We'll want fields for the resource identity information so we can filter appropriately (group, kind, name, namespace). Will also want to add filters where appropriate. The most common querying format will probably be querying for a specific resource's logs followed by querying tenant level information.

e.g. "give me all access logs for proxy XYZ" and "give me all logs for projects X".
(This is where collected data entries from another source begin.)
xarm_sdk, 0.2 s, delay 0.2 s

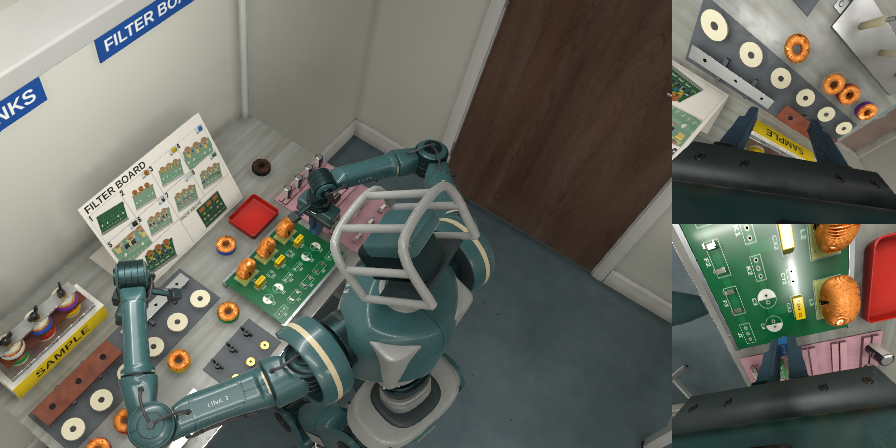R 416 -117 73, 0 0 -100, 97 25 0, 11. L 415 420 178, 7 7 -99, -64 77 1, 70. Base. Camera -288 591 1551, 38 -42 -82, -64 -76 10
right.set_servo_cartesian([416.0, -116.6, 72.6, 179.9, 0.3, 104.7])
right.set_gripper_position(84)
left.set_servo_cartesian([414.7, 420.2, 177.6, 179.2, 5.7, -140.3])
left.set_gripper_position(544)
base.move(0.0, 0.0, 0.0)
Promoted resource_group, resource_kind, resource_name, resource_namespace to top-level columns alongside log_id / resource_type, and reworked the sort key to (tenant_id, resource_type, resource_name, log_id, timestamp) so both "logs for proxy XYZ" and "logs for project X" hit the primary index. Also added a consumer_name column populated only on producer-destination rows, so the service-side query "give me logs for consumer X" is a top-level column filter rather than an attribute-map lookup. Called out the two query shapes explicitly under the schema.

scotwells · 2026-05-18T21:13:44Z

+### Ingestion Quota
+
+A new `telemetry.miloapis.com/LogIngestionQuota` resource integrates with
+the standard Milo quota system. Quota is dimensioned by
+`(project, category_group)` in bytes/second. On exceed:
+
+- Gateway returns 429 with `Retry-After`.
+- A per-tenant `telemetry_ingestion_dropped_bytes_total` counter is
+  exposed via the same Loki API so customers can see drops.
+- No silent drops.


We can remove quota for now. That'll be a follow-on enhancement.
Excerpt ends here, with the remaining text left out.